X0: temperature sensor: x3

X0: carbon monoxide sensor: x4

X1: light>critical value: x5; x5: pull curtain (parameter 1, ...)

X1: light <critical value: x6; x6: closed curtain (parameter 1, ...)

X2: Legal user: x7; x7: Open the door and turn on the lights (parameter 1,...)

X3: temperature > 28 degrees: x8; x8: air conditioning reinforcement (parameter 1, ...)

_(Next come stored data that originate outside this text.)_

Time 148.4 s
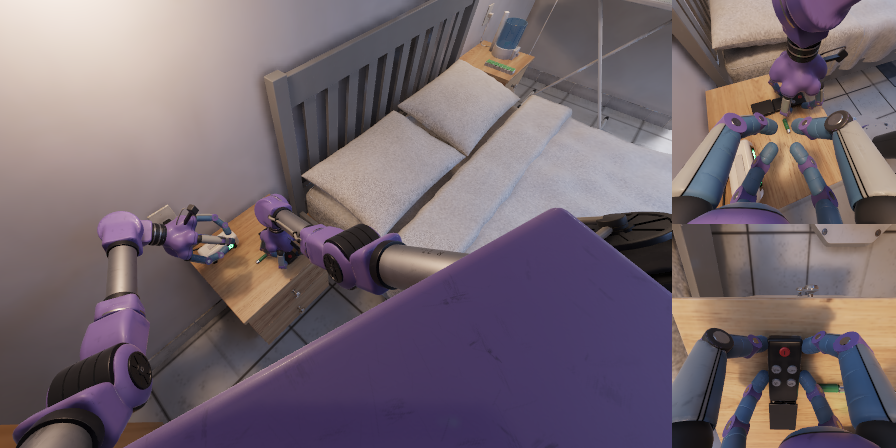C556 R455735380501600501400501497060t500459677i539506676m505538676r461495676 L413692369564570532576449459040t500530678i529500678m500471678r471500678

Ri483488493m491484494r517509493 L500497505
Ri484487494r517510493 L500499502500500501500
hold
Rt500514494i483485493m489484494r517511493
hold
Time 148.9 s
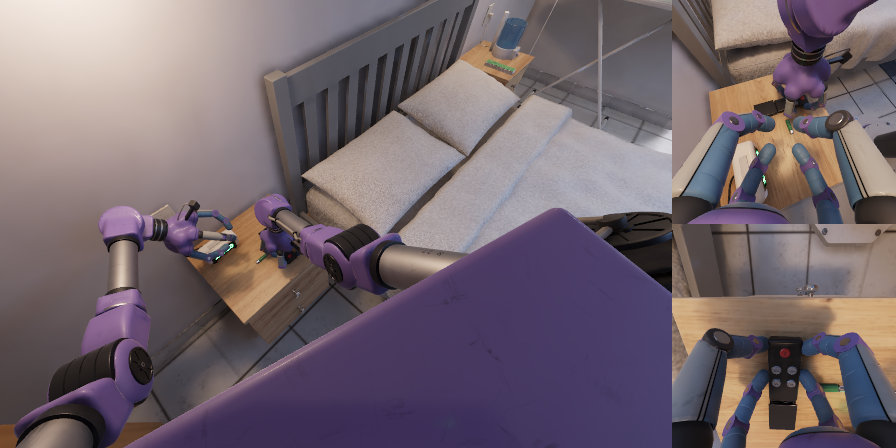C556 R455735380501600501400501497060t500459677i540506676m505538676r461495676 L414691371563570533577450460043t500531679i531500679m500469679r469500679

X3: temperature <28 degrees: x9; x9: air conditioning weakened (parameter 1,...)

X4: concentration > critical value: x10; x10: open window (parameter 1, ...)

X5:x0

X6:x0

X7:x0

X8:x0

X9:x0

X10:x0

The syntax of the graphical language narrative is translated into a code list using the translator 44 of the remote terminal set 42 of FIG. 1, and the remote terminal unit 42 transmits the code list to the gateway 26 via the network 40. The code table received by the transceiver 36 of the gateway 26 is stored in the SRAM 30 of FIG.

The CPU 34 of FIG. 2 executes the virtual machine stored in the Flash ROM 32, and the virtual machine executes the code table stored in the SRAM 30 and the function stored in the Flash ROM 32 to execute the wireless sensing brake network of the smart home. Operation.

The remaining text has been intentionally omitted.